India, Brazil and South Africa reject the explicit anti-Western tilt and seek a more flexible, multilateral approach. India of course has long had a deep geostrategic rivalry with China. Their disputed Himalayan border is a dangerous nuclear flashpoint, though on the eve of the summit they reached an agreement that will ease tensions for now. Still, the two countries are in a pitched battle to be the preeminent power in Asia. India is the world’s most populous country and has its fastest-growing large economy, and it has a long tradition of charting its own multilateral course in world affairs, cognizant of its power to shape events.
Watching the summit unfold from afar, it seemed less an effort to lead the world in a new direction than to further weaken the powers leading the current order by playing up the selfishness and hypocrisy of its leaders. The Gaza crisis in particular offered considerable fodder for autocrats like Nicolás Maduro of Venezuela, who stole his last election and whose violent rule has propelled a fifth of Venezuelans to flee the country, and Egypt’s president, Abdel Fattah el-Sissi, who smothered his country’s nascent democracy with a coup in 2013. But their cynical opportunism doesn’t lessen the charge of Western double-dealing.
Which brings me back to Ethiopia, a country intimately acquainted with the West’s inconstancy to its own stated principles. In 1935, fascist Italy invaded Ethiopia, one of the only countries in Africa never to be colonized. Ethiopia’s leader, Emperor Haile Selassie, sought the support and protection of the League of Nations, the forerunner to the United Nations.

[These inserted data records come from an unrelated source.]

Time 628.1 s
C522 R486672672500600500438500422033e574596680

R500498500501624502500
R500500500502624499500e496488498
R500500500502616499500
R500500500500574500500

“Should it happen that a strong government finds it may with impunity destroy a weak people, then the hour strikes for that weak people to appeal to the League of Nations to give its judgment in all freedom,” he declared in a speech before the assembled leaders. “God and history will remember your judgment.”
His plea fell on deaf ears. The league’s failure to protect Ethiopia helped speed the march to a devastating world war. Selassie was right: History did indeed remember the League of Nations’ judgment, and not very kindly.

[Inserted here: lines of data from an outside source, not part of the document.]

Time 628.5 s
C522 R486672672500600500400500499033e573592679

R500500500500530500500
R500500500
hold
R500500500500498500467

It might seem ironic that Abiy in his remarks was aligning himself with the aggressor in a contemporary conflict that poses a similar threat to the current global order. But Abiy, like Putin, is an avid student of his country’s imperial history. If Selassie pleaded with the strong to protect the weak, Abiy seems determined not to be weak in the first place.
And yet I do not believe that Ethiopia wants to be on the side of pariahs. It is one thing to complain about the dollar and high interest rates, or roll your eyes at lectures on democracy and human rights from a West that seems either willfully blind to its own double standards or too arrogant to realize it no longer has enough power to carry off its hypocrisy. But I suspect that few of these nations, home to almost half of humanity, would willingly sever themselves from the existing world order in favor of one dominated by China, an economic and strategic superpower in the making, and its junior partner, Russia.
The good news is that there is still time to change the existing order and plenty of important partners willing to engage in that effort. In a few weeks the Group of 20, a club of the world’s biggest economies, will be meeting in Brazil. Many of the leaders who gathered in Kazan will descend on Rio de Janeiro along with other rising powers of the global south, to meet on more even ground with the big powers of the global north.
One leader who won’t be there is Putin: He faces an arrest warrant from the International Criminal Court, a battered but enduring symbol of the rules-based order and its aspiration, however imperfectly, to build a more just world. It is hard to imagine a more apt moment, in his absence, for the West to seize the opportunity and begin, genuinely, to cede power to the rest.
Lydia Polgreen writes for the New York Times.